Paralyzed-flagellum mutants and flagellum-minus mutants are comparably defective in adherence to stainless steel. The number of cells attached per hpf to stainless steel coupons after 3 h of surface exposure was visualized using DAPI staining of nucleoids, and each nucleoid was counted as one cell. The data were normalized such that the average number of cells/hpf for the wild-type strain for each experiment was set at 100%. Strains are the wild type (WT), flagellum-minus mutant (Fla⁻), paralyzed-flagellum mutant (Paralyzed), and nonglycosylated-flagellum mutant (Glyco⁻). The difference in the percentage of cells adhered to stainless steel between the motile and nonmotile strains was statistically significant at the 95% confidence interval as determined by one-way ANOVA followed by Tukey's multiple comparison test (set at 5%). In contrast, there was no statistical difference between the two motile strains or between the two nonmotile strains. Data are from three independent experiments, in each of which two steel coupons were analyzed per strain, with 5 hpf captured per coupon.

FIG. 5.

Centrifugation restored surface attachment of nonmotile mutants. Initial surface attachment of the flagellum-minus (Fla⁻) and paralyzed-flagellum (Paralyzed) mutants was restored to wild-type levels by exogenously supplying surface-directed motion via centrifugation (∼1,900 × g) for 1 h. Also shown are the data for the adherence of the different strains when left in standing culture for 1 h. When the level of adherence by the spun wild-type strain is compared to that of either the spun flagellum-minus mutant or the spun paralyzed-flagellum mutant, it is not significantly different at the 95% confidence interval as determined by one-way ANOVA followed by Tukey's multiple comparison test (set at 5%), as denoted by the asterisk.

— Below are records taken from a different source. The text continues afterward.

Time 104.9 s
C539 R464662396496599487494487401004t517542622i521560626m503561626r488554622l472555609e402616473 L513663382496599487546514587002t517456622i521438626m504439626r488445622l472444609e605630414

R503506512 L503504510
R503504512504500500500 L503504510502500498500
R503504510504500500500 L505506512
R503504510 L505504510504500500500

In contrast, when the adherence of the spun flagella-minus mutant and the spun paralyzed-flagella mutant are compared using the same statistical analysis, the level of adherence is statistically different at the 95% confidence interval, as denoted by the double dagger. Cells/hpf were counted after glass coverslips were washed. The number of cells attached per hpf to glass coverslips was normalized such that the average number of cells/hpf for the wild type for each experiment was set at 100%. Data are from four independent experiments, each using one coverslip per strain and condition, and 5 hpf were analyzed per coverslip. Error bars represent standard errors of the means.